All of `node-config`'s features, including deployment- and instance-specific files, local files, and environment variables should work with `node-config-webpack`. `node-config-webpack` bundles your config on the machine that builds it. That means if you bundle on a development machine and deploy on a production machine, you'll get the development config.
`config-webpack` is tested with Webpack versions `3.x` and `4.x`.
Configuring
-----------
Specify a custom namespace instead of `CONFIG`:
```javascript
// webpack.config.js
new ConfigWebpackPlugin("myConfig")
// app.js
console.log(myConfig.numberOfTusks);
```
Specify a custom object instead of the one `node-config` generates.
new ConfigWebpackPlugin("myConfig", { numberOfTusks: 3, colorOfTusks: "yellow" })
Security
--------
`node-config-webpack` will only inject config values that are used in your application. If a config value isn't referenced anywhere, it won't appear in your bundled sources.

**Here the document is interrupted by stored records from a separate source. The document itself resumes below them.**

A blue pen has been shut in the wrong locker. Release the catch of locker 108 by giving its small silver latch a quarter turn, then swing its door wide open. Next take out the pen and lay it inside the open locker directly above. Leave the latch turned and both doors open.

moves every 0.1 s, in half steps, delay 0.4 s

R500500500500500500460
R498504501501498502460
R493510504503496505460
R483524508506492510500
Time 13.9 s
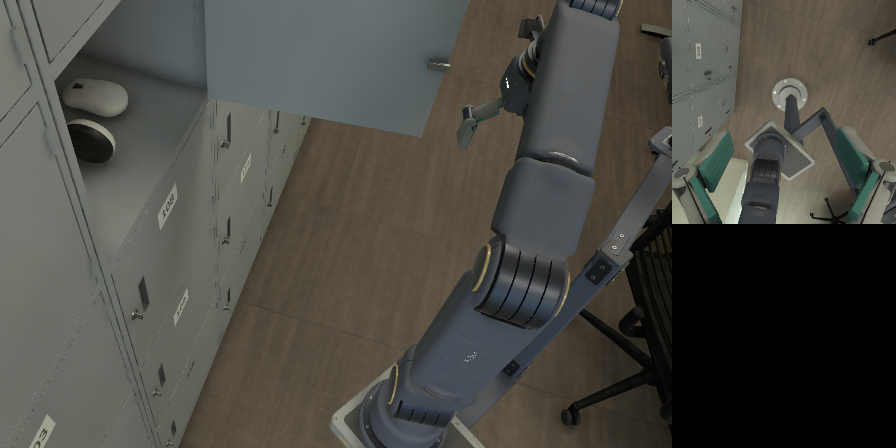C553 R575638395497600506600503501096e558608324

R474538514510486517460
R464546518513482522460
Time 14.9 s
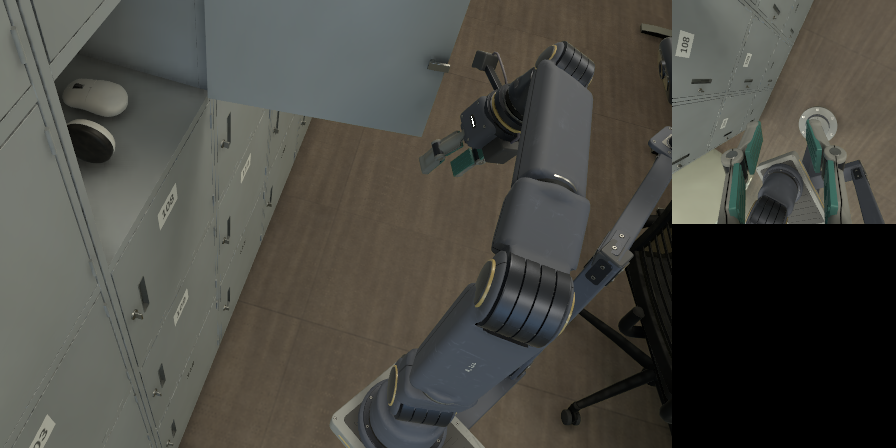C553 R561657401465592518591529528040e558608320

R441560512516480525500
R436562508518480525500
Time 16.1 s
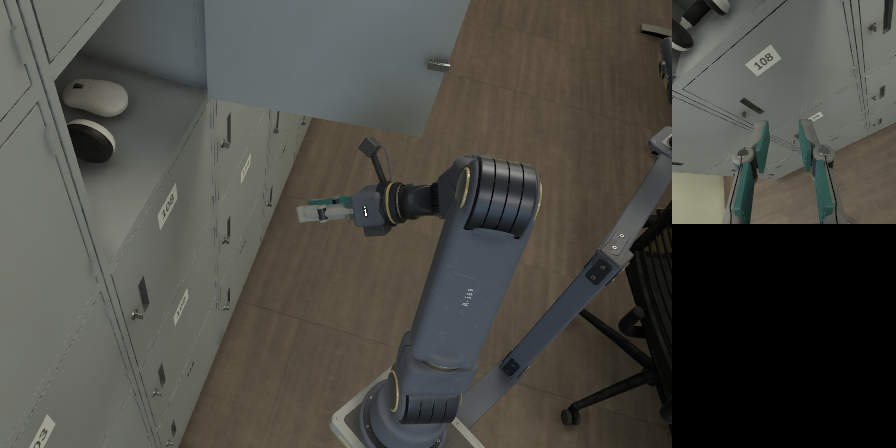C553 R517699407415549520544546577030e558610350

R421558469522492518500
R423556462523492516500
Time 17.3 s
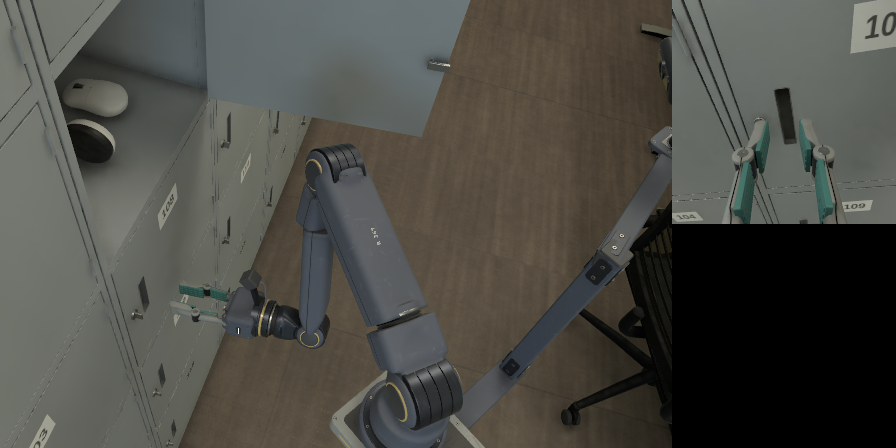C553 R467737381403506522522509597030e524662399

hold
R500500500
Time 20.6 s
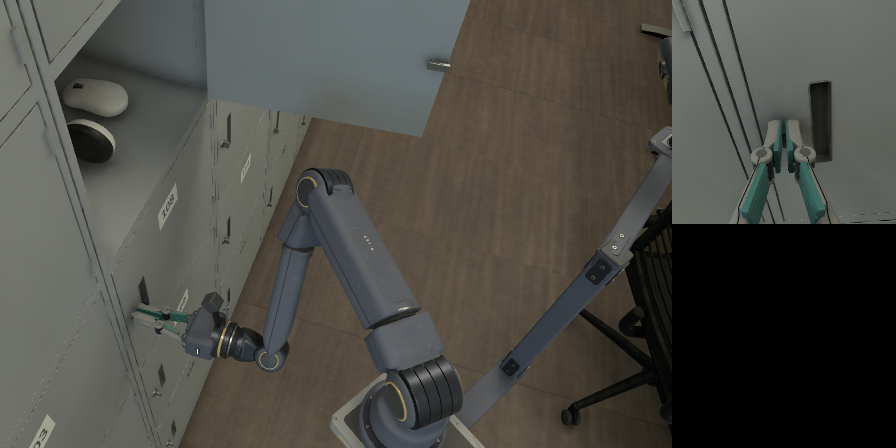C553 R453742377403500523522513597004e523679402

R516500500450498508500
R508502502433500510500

Be careful when referring to any top-level objects, though:
```javascript
if (CONFIG.debug) {
console.log(CONFIG);
}
```
This will expose your *entire* config object, *even if debug is false*.
Immutability
------------
Since Webpack performs direct replacement on your code, the config is immutable. Trying to mutate or assign to the config will result in an exception.